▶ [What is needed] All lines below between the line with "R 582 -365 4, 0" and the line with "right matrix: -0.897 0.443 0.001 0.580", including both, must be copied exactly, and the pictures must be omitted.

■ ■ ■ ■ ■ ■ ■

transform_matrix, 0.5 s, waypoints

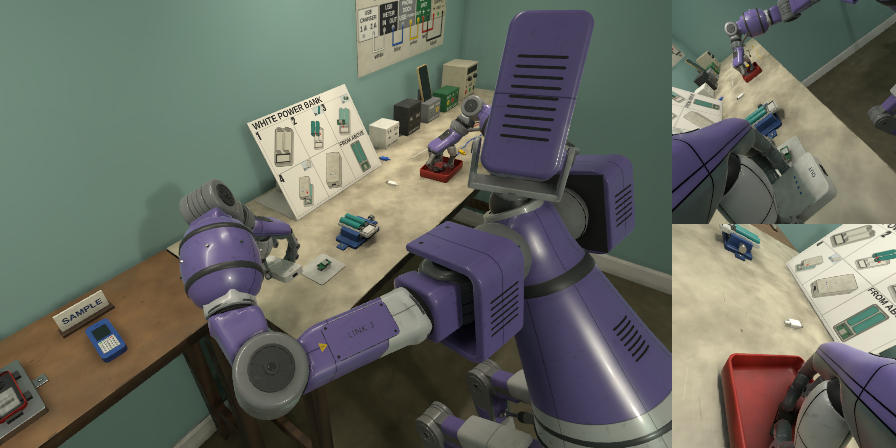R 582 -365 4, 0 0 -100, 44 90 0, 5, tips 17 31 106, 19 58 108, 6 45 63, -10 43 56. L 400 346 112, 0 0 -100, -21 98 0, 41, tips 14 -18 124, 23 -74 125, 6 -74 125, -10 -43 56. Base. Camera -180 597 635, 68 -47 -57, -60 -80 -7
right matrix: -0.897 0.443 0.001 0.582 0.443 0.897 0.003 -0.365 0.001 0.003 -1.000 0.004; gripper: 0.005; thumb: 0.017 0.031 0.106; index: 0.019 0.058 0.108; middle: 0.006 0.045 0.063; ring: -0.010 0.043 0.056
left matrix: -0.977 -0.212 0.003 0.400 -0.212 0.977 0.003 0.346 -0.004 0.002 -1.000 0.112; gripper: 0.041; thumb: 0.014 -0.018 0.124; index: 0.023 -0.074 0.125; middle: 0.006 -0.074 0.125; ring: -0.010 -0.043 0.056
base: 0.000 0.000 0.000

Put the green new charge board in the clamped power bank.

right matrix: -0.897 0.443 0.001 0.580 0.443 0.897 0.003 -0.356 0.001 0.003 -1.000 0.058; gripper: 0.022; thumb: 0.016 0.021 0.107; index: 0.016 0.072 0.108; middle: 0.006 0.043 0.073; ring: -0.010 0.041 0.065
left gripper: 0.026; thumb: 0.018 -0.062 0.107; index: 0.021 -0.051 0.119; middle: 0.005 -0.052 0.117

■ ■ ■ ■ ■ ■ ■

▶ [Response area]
R 582 -365 4, 0 0 -100, 44 90 0, 5, tips 17 31 106, 19 58 108, 6 45 63, -10 43 56. L 400 346 112, 0 0 -100, -21 98 0, 41, tips 14 -18 124, 23 -74 125, 6 -74 125, -10 -43 56. Base. Camera -180 597 635, 68 -47 -57, -60 -80 -7
right matrix: -0.897 0.443 0.001 0.582 0.443 0.897 0.003 -0.365 0.001 0.003 -1.000 0.004; gripper: 0.005; thumb: 0.017 0.031 0.106; index: 0.019 0.058 0.108; middle: 0.006 0.045 0.063; ring: -0.010 0.043 0.056
left matrix: -0.977 -0.212 0.003 0.400 -0.212 0.977 0.003 0.346 -0.004 0.002 -1.000 0.112; gripper: 0.041; thumb: 0.014 -0.018 0.124; index: 0.023 -0.074 0.125; middle: 0.006 -0.074 0.125; ring: -0.010 -0.043 0.056
base: 0.000 0.000 0.000

Put the green new charge board in the clamped power bank.

right matrix: -0.897 0.443 0.001 0.580 0.443 0.897 0.003 -0.356 0.001 0.003 -1.000 0.058; gripper: 0.022; thumb: 0.016 0.021 0.107; index: 0.016 0.072 0.108; middle: 0.006 0.043 0.073; ring: -0.010 0.041 0.065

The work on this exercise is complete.